9. Displacement Vectors
It is the kind of Vector that occurs when one Vector is moved away from its place; then, it is referred to by its name, displacement vector. For instance, if there’s an object at point A when time 0 and later after some time, it’s located at point B with time = t.
The displacement can be defined by calculating the distance vector between the point at which the object was first positioned and its end-point.
10. Negative Vector
Negative vectors are the kind of vectors where two vectors have an equal amount of power. However, the direction of each Vector is opposite to one other. This kind of Vector is referred to as negative vectors.
Example
In the figure given illustrated below, identify these Vectors: Collinear, Equal and Coinitial.

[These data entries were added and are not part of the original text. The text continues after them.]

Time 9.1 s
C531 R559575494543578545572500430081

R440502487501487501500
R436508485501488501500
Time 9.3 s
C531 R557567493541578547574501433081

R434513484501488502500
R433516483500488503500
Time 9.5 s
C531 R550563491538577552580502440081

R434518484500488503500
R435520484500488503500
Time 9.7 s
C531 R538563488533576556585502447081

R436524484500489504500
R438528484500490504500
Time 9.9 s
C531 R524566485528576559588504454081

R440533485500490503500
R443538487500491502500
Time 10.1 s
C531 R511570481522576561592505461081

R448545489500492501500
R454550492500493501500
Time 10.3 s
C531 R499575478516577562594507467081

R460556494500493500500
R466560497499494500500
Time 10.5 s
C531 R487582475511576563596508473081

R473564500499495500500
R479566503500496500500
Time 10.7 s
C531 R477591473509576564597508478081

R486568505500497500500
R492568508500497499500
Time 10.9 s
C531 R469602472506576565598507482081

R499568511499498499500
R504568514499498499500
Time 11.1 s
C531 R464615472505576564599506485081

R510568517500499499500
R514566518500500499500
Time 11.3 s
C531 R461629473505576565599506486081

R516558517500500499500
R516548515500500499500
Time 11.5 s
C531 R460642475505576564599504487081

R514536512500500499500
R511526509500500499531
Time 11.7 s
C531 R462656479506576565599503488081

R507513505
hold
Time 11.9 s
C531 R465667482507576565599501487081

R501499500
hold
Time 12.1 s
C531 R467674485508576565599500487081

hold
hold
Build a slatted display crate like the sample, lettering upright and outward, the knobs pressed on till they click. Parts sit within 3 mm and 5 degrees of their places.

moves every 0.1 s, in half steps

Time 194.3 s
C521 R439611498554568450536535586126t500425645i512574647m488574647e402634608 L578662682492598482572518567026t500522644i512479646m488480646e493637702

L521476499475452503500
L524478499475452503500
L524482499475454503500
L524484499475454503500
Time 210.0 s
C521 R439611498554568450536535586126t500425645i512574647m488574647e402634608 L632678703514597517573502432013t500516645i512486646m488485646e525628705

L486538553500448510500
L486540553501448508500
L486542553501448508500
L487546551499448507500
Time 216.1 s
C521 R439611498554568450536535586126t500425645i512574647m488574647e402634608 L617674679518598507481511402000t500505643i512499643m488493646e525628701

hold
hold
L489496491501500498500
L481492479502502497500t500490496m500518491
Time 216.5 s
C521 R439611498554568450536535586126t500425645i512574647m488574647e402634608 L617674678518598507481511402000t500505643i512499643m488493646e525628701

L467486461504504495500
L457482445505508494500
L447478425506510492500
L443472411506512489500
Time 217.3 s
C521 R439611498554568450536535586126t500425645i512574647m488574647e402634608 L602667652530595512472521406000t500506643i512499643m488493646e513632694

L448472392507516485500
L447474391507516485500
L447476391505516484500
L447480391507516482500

Here’s the Solution: By definition, we know:
- Collinear vectors are when two or more vectors run parallel to the same line no matter their magnitudes and direction. Hence, in the given figure, the vectors prove to be collinear: a⃗ , c⃗ , and d⃗ .
- Regardless of their initial points, Equal vectors have the same direction and magnitudes. Hence, in the figure above, the a⃗ and c vectors are equal.
- Coinitial vectors mean that two or more vectors have the same initial point. So, in the figure above, the b⃗ , c⃗ , and d⃗ vectors are coinitial.
Conclusion
The vectors are mathematical concepts. There are multiple vectors like coplanar vectors, like and unlike vectors, collinear vectors, unit vectors, displacement vectors, and many more defined above. Don’t get confused while understanding these! The vectors can be described as the physical quantity having direction and magnitude.